Memories and Musings: Reflections on a shopping cart
Published 10:22 pm Monday, July 29, 2019
By Gene Gallelli
Four of us were lined up outside the grocery store like horses in the starting gates at the Kentucky Derby, staring at the pelting rain splash atop the cars waiting in the parking lot.
I heard the familiar swish of automatic doors and watched a young man carrying a plastic bag of groceries unflinchingly enter the downpour and “walk” to his car. I couldn’t help but wonder what color the sky must be in his world. Then I thought: maybe he’s just being childlike — something we should never stop being — and enjoying walking in the rain the way he probably did as a child.
The bespectacled, gray-haired lady next to me — her cart bulging with bags of groceries — shook her head and said, “Where did this come from?” I didn’t have a good response, so I said something stupid and insignificant, like, “Yeh! It’s really something!” then suggested she pull her cart back a little to get the bags in front out of the rain.
The young man dangling a filled plastic bag in one hand and a six-pack of a preferred beverage in the other, mumbled words that I hoped the lady with the cart didn’t hear. Then, spewing expletives he dashed to his waiting SUV, got in, and eventually drove off, probably inventing several new four-letter words and catchy phrases and anxious, I’m certain, to get to his six-pack of preferred beverages.

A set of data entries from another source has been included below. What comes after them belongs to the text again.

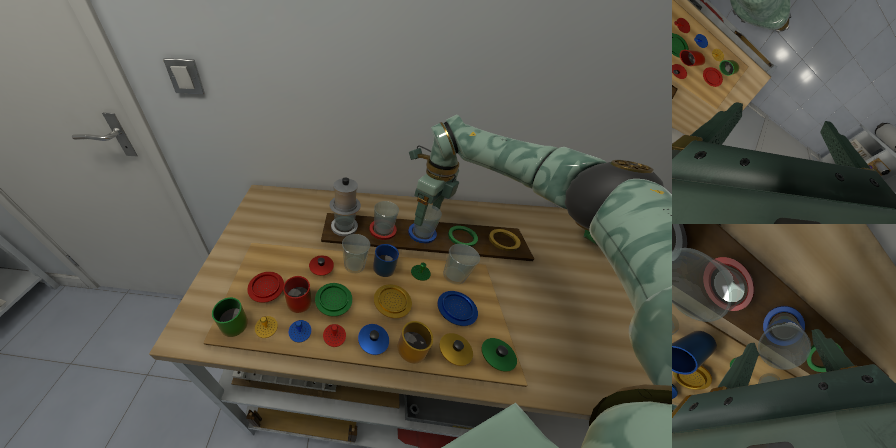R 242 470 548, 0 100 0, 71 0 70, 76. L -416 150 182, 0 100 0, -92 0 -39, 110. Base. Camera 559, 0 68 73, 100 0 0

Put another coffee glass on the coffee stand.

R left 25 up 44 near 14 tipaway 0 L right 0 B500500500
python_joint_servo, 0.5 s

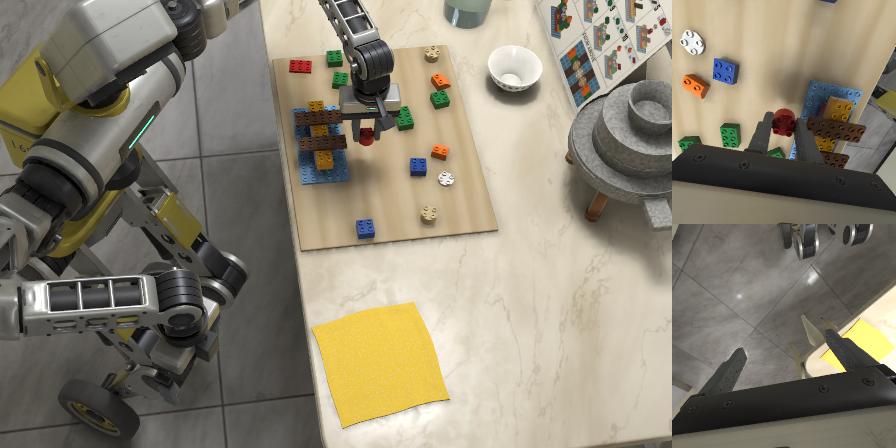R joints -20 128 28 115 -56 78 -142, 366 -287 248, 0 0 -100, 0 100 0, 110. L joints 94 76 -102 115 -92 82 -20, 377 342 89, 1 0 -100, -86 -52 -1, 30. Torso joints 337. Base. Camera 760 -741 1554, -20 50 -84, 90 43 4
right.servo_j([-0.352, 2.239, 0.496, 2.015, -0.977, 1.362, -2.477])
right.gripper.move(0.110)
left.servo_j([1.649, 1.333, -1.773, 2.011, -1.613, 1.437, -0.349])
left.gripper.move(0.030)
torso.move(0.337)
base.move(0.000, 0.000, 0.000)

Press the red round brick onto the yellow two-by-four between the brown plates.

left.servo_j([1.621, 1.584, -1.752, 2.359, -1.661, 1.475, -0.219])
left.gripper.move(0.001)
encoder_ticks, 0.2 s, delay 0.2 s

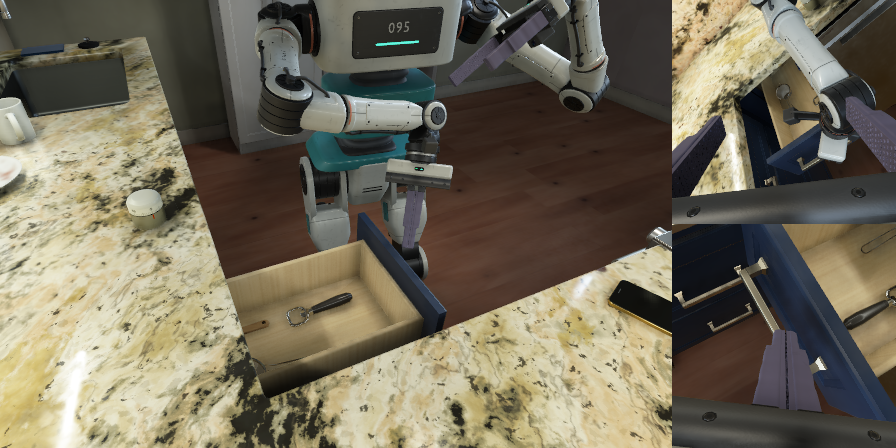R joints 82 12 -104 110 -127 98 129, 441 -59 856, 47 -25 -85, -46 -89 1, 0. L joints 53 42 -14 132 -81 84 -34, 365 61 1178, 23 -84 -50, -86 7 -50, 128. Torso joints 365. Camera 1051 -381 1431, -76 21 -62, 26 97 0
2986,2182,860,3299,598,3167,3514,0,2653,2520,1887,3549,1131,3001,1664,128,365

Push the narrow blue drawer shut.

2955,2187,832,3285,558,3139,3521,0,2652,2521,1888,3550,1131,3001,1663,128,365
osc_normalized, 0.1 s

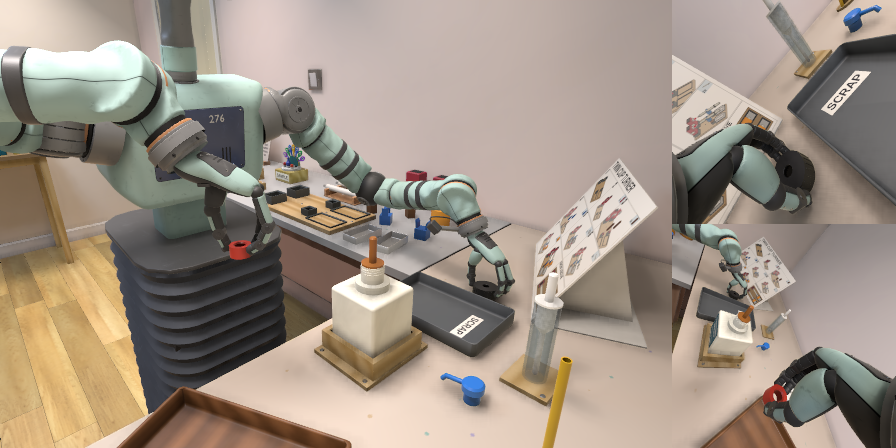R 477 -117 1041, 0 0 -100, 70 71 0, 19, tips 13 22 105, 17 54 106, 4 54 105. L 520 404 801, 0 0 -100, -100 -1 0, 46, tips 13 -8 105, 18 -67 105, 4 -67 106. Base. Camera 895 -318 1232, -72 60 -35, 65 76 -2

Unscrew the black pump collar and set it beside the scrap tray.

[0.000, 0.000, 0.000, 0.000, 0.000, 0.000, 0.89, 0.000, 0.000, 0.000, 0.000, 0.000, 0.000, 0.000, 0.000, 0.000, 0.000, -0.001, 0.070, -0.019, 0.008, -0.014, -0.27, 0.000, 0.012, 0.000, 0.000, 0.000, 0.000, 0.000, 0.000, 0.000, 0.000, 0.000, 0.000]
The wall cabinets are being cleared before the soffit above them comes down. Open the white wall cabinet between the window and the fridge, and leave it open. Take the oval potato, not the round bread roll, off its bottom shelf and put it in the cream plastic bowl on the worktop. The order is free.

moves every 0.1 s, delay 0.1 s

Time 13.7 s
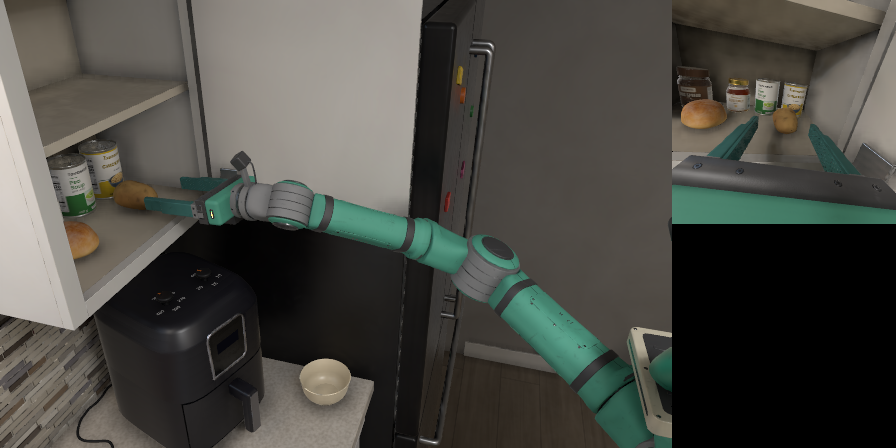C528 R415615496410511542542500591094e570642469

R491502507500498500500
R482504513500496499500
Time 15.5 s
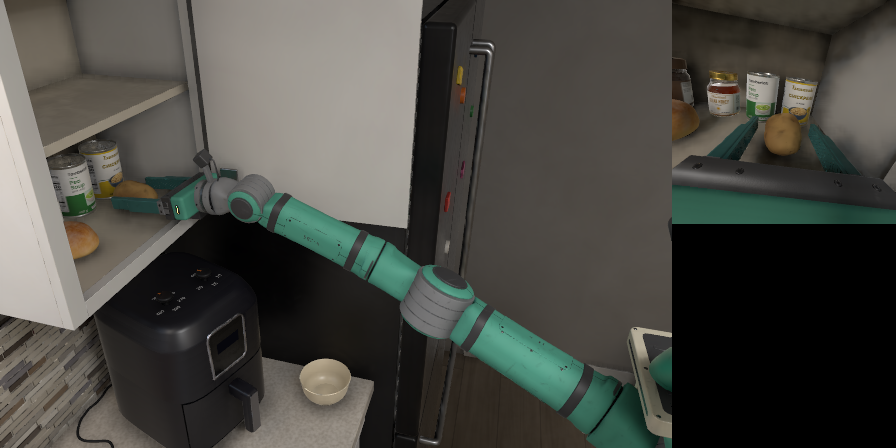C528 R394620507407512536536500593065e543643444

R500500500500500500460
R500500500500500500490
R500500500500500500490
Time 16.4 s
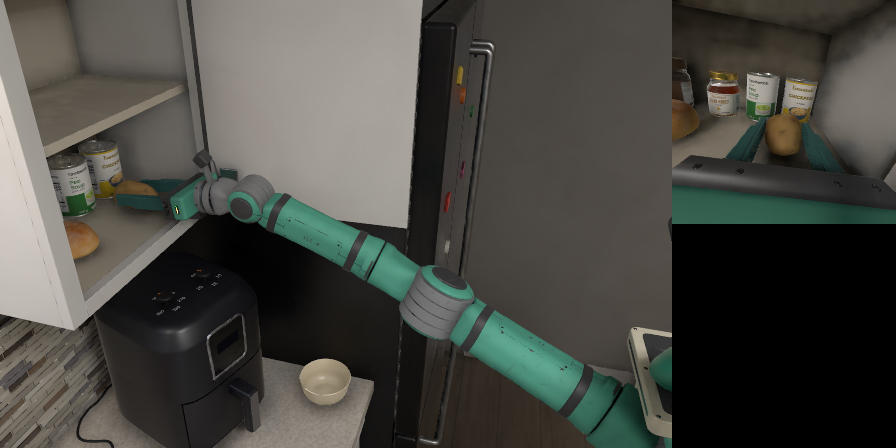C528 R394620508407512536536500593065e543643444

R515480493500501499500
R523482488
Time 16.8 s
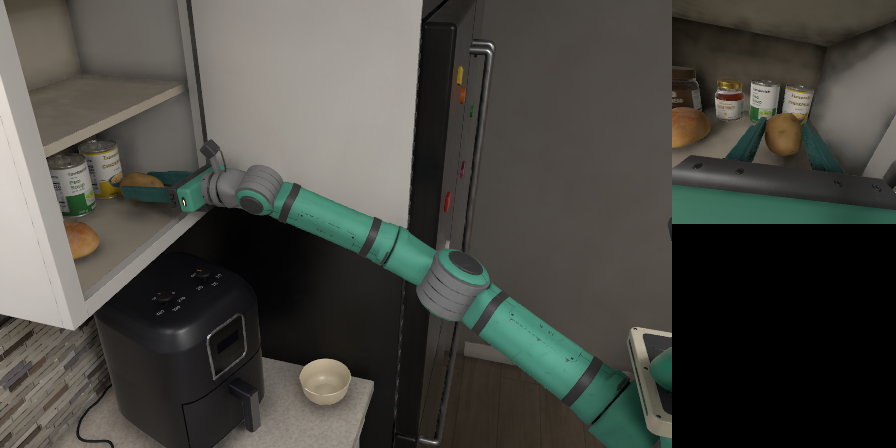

An extended-cab truck pulled in front of us to pick up our older male companion carrying two containers of deli food; he quickly jumped in the front passenger seat. Instead of driving off, the truck pulled into a parking space, probably so they could eat their lunches. Actually, I thought, dining in the rain with good music on the radio wouldn’t be so bad.
Only yours truly and the bespectacled lady with the shopping cart remained, still staring at the splashes, still wishing we had umbrellas, and still anxious to get home with the goods. Fortunately, I didn’t have anything perishable or frozen to worry about; not so with my lady friend with the bulging cart.
Then, after uttering a halfhearted, “Well, I guess I won’t melt!” I, unlike the Wicked Witch from The Wizard of Oz, raced with my vitals to my waiting chariot, fumbled for the key fob, unlocked the door, put the groceries in the back and jumped, drenched, into the driver’s seat. The car rumbled alive and we — me and the groceries — headed for home, passing the lady with the shopping cart who was still patiently waiting for the rain to stop.
There hadn’t been any plan for doing a study on human nature that day, but driving home in the downpour I summarized what startling reality was gained from the experience; which was: if you’ve gone to the grocery store, filled your cart with everything on your mile-long list, and it starts to pour, you’re probably going to get wet!